Delacelle, Pierre
Biographie
Ouvrier cordonnier. Le 2 août 1832, il sollicita la décoration de Juillet auprès du ministère de l’Intérieur : « […] Dans les journées des 27, 28 et 29 juillet 1830, qu’il a été un des premiers armés pour la défense de son pays, et qu’il y est toujours prêt et a engagé les jeunes gens à ce qu’ils suivent son exemple, qu’il a concouru aussi le premier avec les autorités de la ville de Versailles à rentrer à la caserne des ex-gardes du corps de Noilles, malgré que ces derniers ne discontinuaient de faire feu sur eux, cela n’a pas empêché qu’ils se soient vu forcés de prendre la fuite et de nous laisser vainqueurs de leur quartier, en y laissant leurs armes et que, dans les mêmes journées, il a rencontré des convois de fourrage qui prenaient la direction de Paris, qu’il a fait rétrograder ces mêmes convois et les a conduits à la mairie pour y rester à la disposition de M. le maire de la ville. Il a fait aussi avec honneur partie du nombre des bons citoyens qui ont marché jusqu’à Rambouillet, le 3 août. S’il se permet de vous interrompre pour vous faire connaître ces faits, ce qu’il n’a pas osé faire depuis deux ans, c’est qu’il voit ses camarades qui ont obtenu des récompenses pour une conduite comme celle qu’il a tenue.
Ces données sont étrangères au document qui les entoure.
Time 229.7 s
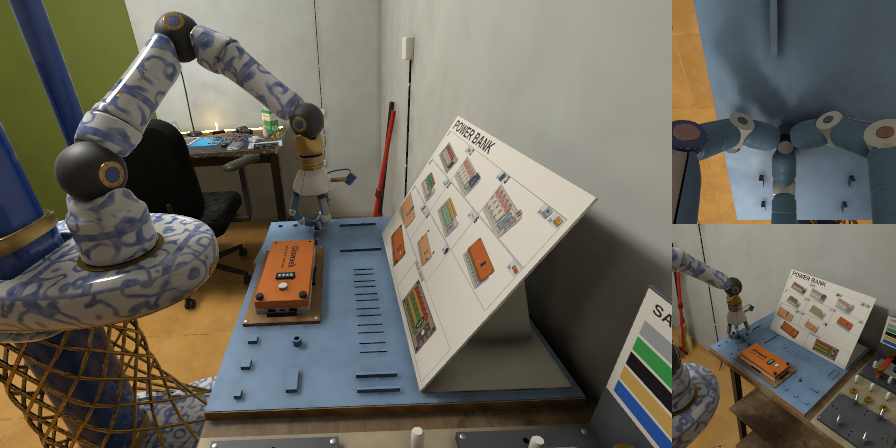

C’est pour quoi il ose espérer qu’il obtiendra de vous les mêmes faveurs et vous rendrez justice à celui que l’on trouvera toujours prêt à verser son sang pour la défense de son pays. » Le 10 août 1832, le ministère de l’Intérieur répondit à sa lettre de demande de la décoration de Juillet en récompense de la part qu’il avait prise à la révolution de Juillet, que c’était auprès de la Commission des récompenses nationales établie dans la préfecture de Versailles qu’il aurait dû effectuer sa demande. Il était chasseur dans la 3e compagnie du 2e bataillon de la garde nationale de Versailles. Il demeurait 2, carrefour Charon à Versailles en 1832. Archives nationales F/1dIII/81, dossier Seine-Inférieure ; Archives nationales F/1dIII/81, dossier Seine-et-Oise.